Müller: "Der Vorteil ist, jedes Mal, wenn das Fahrzeug steht, müsste ich es von null an beschleunigen. Das kostet immens Kraftstoff. Entsprechend heißt es immer, vorausschauend fahren und versuchen, das Fahrzeug in Bewegung zu halten."
Der Fahrer dreht im Simulator zunächst eine Runde, ohne auf den Verbrauch zu achten. Anschließend fährt er spritsparend. Im studentischen Forschungsprojekt der TU Berlin wurde unter wissenschaftlicher Anleitung untersucht, wie viel Kraftstoff sich so auf einer 100 Kilometer langen Strecke sparen lässt - ob der Trainingseffekt in Simulatoren also gelingt. 15 LKW-Fahrer beteiligten sich, erzählt Cornelia Lüderitz vom Fachgebiet für Mensch-Maschine-Systeme der TU Berlin:
"In der ersten Studie wurde halt untersucht, wie der Kraftstoffverbrauch einmal auf der Landstraße und einmal im Stadtverkehr ist. Und dabei kamen zum Beispiel solche Unterschiede heraus, wie in Stadtfahrten kann man fünf Liter einsparen oder auch auf Landstraßen waren das 4,7 Liter. Also solche Differenzen kamen dabei heraus. Das sind dann auf die Gesamtfahrt betrachtet schon 21 Prozent Kraftstoff, den man einsparen kann."
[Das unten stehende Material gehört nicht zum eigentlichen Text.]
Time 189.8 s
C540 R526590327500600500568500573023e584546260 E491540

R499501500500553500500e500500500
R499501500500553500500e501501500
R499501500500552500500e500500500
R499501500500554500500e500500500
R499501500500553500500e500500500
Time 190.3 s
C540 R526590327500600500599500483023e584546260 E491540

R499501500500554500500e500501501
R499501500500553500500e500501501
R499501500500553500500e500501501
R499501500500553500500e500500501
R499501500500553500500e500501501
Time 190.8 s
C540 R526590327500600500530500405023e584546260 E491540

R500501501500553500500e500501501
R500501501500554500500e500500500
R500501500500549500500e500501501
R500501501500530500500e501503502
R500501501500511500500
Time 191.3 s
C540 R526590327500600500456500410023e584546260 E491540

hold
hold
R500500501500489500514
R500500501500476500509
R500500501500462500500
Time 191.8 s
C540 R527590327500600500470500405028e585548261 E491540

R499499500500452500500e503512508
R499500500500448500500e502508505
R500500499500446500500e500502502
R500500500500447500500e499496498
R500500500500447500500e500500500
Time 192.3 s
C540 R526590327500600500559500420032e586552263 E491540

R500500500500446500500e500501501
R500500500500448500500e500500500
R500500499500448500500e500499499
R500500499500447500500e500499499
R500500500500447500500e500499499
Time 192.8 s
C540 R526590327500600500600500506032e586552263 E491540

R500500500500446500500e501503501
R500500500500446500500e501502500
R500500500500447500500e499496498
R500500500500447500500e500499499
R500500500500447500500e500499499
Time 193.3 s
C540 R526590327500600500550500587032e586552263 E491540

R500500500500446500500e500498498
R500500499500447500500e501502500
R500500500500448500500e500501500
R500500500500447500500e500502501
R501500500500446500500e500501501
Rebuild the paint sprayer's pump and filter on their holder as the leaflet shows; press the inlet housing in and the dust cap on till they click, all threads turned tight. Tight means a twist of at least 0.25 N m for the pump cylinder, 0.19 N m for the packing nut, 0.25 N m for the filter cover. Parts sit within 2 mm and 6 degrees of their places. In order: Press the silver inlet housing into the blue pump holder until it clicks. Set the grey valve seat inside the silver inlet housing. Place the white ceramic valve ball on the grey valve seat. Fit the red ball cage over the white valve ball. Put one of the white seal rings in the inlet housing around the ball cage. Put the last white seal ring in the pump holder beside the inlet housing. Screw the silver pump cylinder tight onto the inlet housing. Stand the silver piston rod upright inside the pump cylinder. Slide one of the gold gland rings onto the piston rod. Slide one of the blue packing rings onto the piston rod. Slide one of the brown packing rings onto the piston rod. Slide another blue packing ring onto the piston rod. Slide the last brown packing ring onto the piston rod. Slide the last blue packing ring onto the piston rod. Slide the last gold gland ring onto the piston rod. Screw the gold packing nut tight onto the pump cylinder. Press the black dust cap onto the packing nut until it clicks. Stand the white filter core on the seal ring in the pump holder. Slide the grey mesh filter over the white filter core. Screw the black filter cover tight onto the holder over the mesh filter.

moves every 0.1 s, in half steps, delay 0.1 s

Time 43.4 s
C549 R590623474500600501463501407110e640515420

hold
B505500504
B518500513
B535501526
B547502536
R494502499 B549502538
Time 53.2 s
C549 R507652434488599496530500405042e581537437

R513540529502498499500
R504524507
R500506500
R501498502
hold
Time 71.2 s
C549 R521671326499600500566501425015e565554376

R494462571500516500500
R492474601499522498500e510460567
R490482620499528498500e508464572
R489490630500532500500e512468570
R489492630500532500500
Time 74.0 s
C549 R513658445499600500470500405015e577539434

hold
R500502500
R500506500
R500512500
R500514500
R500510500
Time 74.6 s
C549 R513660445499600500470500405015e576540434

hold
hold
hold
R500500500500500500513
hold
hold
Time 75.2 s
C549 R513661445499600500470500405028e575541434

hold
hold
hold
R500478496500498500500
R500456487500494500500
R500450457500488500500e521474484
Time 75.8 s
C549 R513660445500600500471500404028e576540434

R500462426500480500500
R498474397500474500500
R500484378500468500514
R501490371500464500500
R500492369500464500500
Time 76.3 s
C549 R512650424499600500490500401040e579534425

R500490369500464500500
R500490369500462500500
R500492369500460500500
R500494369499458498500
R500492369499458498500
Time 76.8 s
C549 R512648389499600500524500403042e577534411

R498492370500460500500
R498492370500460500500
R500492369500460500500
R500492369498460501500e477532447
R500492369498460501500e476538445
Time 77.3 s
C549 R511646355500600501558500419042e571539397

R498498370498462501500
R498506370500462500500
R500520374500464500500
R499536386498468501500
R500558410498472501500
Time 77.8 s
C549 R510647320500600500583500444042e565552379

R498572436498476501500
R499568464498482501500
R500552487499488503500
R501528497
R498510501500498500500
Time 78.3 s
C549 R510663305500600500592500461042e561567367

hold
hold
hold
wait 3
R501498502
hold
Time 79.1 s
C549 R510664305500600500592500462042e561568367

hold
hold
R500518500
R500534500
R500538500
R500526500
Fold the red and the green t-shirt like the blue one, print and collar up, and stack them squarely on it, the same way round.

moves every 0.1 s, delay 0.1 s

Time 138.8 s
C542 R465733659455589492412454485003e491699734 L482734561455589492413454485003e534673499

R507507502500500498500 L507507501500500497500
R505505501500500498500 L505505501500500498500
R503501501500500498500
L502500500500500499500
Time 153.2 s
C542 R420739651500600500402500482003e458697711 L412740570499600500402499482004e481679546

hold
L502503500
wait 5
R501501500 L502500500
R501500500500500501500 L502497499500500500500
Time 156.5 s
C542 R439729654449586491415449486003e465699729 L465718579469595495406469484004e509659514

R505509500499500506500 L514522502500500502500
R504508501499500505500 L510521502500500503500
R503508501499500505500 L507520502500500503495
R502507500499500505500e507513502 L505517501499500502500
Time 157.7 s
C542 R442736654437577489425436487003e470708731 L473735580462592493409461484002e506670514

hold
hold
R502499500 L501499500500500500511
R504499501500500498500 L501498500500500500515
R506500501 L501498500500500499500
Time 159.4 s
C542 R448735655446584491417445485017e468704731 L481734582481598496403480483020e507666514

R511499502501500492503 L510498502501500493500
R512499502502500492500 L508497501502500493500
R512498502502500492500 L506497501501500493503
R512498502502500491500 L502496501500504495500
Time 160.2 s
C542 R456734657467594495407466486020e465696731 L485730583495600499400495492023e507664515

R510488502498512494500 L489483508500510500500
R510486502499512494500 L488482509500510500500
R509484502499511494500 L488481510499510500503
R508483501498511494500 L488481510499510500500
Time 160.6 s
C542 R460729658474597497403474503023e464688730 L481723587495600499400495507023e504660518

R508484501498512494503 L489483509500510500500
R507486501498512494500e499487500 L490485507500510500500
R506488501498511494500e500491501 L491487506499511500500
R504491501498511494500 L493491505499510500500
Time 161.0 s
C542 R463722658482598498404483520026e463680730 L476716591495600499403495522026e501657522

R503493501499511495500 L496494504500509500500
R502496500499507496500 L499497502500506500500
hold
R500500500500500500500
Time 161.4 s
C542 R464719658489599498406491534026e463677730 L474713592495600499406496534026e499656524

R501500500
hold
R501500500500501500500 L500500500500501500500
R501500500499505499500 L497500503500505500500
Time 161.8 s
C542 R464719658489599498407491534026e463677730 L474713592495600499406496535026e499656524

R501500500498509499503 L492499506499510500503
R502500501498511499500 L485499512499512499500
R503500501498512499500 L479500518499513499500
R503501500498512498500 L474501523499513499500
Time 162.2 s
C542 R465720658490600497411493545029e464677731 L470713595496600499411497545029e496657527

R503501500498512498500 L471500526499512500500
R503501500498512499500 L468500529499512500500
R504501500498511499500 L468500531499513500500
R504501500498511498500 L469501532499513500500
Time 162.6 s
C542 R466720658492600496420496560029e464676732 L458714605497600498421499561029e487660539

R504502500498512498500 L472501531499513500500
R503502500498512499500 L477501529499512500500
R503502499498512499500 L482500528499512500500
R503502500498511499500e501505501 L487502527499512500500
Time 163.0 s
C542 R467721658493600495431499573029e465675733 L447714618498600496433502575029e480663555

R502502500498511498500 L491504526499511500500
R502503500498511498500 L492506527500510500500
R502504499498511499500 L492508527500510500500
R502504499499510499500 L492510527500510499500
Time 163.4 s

Begrenzte Aussagekraft durch geringe Teilnehmerzahl
Wegen der kleinen Teilnehmerzahl sind die Ergebnisse nur begrenzt aussagekräftig. Ein erstes Indiz für den Trainigseffekt sind sie allerdings. In einer weiteren Untersuchung soll analysiert werden, ob sich dieser Effekt auch auf reale LKW-Fahrten übertragen lässt. Ein Nachteil wurde in der Studie ebenfalls deutlich: Bei einigen Fahrern kam es zur so genannten Simulatorkrankheit.
Lüderitz:"Also oft kommt es bei älteren Fahrern vor, das ihnen schwummrig bis hin zu schlecht wird. Das geht aber meistens mit der Zeit weg, das ist ja auch so ein Gewöhnungseffekt erst mal, der da eintreten muss an den Simulator. Es kann natürlich aber eben auch vorkommen, dass es Personen gibt, denen wirklich richtig schlecht wird im Simulator. Das muss man auch berücksichtigen."
Die Gründe dafür sind noch unklar. Möglicherweise sind es die simulierten Umweltreize, die vom wirklichen Erleben etwas abweichen - und dadurch die Wahrnehmung irritieren. Bei der Fahrt mit Eckhart Müller wird das ebenfalls deutlich: Die Simulation wirkt zwar oft echt, hat aber Grenzen:
"Ja, man muss sich an die Grafik gewöhnen. Ansonsten kann man das schon sehr gut vergleichen, auch mit der Lenkung. Was wir nicht hier haben sind Gehkräfte. Das heißt, in der Kurve wird der Oberkörper nicht zur Seite gedrückt, das schafft kein Simulator."
Spritsparendes Fahren lässt sich im Simulator also üben - auch wenn der eine echte LKW-Fahrt zwar gut, aber eben nur begrenzt vortäuschen kann.